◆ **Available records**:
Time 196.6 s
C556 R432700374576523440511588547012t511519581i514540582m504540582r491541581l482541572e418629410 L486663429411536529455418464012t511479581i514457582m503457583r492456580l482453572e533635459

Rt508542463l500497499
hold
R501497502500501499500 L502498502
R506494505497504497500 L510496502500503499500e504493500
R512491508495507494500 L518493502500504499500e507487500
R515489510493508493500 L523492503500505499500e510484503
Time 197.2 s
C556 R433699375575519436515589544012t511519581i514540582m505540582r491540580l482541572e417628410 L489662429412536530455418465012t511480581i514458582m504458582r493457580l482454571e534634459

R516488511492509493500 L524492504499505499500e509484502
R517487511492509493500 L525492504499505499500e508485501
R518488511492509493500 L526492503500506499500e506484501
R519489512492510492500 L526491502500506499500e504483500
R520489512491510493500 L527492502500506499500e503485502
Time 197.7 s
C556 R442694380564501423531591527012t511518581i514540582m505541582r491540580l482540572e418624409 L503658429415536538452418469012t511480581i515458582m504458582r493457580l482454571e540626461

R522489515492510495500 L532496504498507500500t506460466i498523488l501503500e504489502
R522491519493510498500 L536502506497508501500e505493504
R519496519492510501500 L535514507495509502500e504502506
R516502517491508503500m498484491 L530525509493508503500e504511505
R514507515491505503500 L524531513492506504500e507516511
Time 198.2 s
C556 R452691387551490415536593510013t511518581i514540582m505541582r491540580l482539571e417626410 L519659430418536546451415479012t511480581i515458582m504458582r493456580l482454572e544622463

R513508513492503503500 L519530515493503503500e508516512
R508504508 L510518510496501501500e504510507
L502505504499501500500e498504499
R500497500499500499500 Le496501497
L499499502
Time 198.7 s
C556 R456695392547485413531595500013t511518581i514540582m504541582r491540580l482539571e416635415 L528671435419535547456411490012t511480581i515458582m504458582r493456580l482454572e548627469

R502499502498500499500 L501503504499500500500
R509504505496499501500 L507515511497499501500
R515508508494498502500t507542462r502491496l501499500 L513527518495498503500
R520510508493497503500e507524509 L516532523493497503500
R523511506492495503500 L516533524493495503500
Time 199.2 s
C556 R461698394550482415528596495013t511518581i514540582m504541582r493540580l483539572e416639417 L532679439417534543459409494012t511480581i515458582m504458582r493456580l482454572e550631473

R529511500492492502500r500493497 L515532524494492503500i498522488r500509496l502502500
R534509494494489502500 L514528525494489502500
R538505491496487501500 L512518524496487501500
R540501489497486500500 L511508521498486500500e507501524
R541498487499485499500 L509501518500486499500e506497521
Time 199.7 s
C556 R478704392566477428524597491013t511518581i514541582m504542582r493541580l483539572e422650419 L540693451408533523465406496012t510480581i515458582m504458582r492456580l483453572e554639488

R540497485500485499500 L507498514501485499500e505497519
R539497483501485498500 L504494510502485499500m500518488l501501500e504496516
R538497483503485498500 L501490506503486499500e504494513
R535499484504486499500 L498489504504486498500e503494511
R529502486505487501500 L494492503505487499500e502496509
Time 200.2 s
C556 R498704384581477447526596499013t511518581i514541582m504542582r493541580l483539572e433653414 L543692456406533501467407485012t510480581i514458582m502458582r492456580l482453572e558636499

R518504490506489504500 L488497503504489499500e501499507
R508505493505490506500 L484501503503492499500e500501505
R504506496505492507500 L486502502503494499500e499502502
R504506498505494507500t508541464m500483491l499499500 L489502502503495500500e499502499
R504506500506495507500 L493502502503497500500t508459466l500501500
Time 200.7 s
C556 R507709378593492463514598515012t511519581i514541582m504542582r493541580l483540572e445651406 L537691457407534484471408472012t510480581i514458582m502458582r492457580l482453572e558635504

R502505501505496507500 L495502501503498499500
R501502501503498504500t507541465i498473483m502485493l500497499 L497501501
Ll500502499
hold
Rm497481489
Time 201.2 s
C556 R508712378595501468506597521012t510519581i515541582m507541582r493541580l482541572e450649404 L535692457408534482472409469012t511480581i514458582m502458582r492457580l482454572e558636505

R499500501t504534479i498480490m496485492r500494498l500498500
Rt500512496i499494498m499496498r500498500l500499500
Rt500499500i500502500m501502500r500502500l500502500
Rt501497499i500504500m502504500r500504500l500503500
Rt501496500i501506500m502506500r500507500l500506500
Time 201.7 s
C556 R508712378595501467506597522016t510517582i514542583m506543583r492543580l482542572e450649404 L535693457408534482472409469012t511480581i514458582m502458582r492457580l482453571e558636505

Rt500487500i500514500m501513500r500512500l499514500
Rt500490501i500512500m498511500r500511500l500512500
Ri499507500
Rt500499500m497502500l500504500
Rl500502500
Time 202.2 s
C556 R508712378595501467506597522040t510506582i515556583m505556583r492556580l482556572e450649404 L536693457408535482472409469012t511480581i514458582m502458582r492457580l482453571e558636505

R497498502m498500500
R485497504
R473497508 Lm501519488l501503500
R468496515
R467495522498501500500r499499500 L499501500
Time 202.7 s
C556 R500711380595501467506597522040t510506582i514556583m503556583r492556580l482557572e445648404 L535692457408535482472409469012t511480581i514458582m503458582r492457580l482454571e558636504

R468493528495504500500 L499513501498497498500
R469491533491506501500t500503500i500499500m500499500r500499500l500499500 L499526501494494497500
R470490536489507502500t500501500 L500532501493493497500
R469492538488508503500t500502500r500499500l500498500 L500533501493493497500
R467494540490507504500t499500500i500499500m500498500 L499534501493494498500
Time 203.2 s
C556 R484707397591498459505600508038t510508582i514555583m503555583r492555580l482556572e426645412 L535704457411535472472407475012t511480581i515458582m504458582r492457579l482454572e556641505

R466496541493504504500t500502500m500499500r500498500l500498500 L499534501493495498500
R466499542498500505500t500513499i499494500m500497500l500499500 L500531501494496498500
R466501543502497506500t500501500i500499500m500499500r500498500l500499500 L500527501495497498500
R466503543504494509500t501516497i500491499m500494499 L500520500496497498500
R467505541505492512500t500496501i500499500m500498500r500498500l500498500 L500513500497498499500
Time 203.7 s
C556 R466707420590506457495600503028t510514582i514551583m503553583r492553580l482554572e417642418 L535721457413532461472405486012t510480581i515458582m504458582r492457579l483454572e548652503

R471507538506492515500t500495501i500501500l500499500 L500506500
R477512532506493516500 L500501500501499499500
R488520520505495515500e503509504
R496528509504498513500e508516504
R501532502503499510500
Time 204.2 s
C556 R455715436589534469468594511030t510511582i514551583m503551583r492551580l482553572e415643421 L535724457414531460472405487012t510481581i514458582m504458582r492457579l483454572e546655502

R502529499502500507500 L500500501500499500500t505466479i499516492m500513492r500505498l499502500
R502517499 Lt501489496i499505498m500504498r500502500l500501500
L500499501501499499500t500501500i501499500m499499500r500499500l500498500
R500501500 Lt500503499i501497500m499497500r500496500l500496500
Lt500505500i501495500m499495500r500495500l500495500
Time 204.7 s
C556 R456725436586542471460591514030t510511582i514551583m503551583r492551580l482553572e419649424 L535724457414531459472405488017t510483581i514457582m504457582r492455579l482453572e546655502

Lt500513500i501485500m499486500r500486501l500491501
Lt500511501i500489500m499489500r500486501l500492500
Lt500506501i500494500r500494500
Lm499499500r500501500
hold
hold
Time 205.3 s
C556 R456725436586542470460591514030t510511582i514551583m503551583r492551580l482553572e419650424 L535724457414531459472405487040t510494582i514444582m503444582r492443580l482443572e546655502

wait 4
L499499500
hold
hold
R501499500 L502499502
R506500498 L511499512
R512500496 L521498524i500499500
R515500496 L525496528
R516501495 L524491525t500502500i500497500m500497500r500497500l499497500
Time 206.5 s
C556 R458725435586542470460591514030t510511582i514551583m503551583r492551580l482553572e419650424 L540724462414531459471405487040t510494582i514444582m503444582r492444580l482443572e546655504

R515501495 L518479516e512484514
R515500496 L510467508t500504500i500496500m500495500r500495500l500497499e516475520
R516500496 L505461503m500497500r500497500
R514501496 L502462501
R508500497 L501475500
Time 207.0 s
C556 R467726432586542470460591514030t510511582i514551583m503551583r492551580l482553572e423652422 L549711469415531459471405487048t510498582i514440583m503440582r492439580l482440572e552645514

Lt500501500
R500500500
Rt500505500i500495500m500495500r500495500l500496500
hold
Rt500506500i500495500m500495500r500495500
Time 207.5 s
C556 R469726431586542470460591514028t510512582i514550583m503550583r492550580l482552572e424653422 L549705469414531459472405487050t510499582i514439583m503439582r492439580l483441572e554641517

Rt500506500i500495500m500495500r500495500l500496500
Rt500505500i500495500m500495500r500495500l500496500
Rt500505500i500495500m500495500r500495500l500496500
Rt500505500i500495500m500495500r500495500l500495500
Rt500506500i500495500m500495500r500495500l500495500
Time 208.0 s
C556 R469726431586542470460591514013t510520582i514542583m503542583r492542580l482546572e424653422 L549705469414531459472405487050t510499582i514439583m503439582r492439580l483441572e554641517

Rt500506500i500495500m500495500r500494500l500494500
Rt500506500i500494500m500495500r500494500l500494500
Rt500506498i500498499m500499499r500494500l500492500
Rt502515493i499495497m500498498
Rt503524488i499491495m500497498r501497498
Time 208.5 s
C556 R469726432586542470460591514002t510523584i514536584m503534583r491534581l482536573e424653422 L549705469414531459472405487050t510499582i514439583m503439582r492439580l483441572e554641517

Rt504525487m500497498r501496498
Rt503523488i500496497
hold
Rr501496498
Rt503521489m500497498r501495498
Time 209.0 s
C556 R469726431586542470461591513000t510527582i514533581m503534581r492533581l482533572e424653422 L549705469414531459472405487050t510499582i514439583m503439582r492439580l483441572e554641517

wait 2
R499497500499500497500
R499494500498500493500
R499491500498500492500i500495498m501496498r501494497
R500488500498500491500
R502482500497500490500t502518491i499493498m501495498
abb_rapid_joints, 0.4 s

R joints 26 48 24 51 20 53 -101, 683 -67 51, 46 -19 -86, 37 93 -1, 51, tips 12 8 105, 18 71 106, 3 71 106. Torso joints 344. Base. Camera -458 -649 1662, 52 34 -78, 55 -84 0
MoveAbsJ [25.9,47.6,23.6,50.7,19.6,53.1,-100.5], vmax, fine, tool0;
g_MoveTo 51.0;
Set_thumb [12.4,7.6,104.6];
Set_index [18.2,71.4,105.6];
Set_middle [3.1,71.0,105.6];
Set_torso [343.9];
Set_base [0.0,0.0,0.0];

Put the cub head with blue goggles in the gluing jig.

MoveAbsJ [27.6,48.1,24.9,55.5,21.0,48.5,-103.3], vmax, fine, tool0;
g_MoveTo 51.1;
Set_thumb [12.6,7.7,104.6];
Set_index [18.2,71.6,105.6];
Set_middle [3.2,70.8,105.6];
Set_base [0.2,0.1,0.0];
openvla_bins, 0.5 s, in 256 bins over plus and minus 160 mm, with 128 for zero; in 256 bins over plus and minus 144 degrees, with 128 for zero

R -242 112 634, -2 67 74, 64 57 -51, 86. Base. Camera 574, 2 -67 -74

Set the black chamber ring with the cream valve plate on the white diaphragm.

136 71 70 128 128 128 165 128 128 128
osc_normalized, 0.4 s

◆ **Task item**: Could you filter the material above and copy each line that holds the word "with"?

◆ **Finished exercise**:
Put the cub head with blue goggles in the gluing jig.
openvla_bins, 0.5 s, in 256 bins over plus and minus 160 mm, with 128 for zero; in 256 bins over plus and minus 144 degrees, with 128 for zero
Set the black chamber ring with the cream valve plate on the white diaphragm.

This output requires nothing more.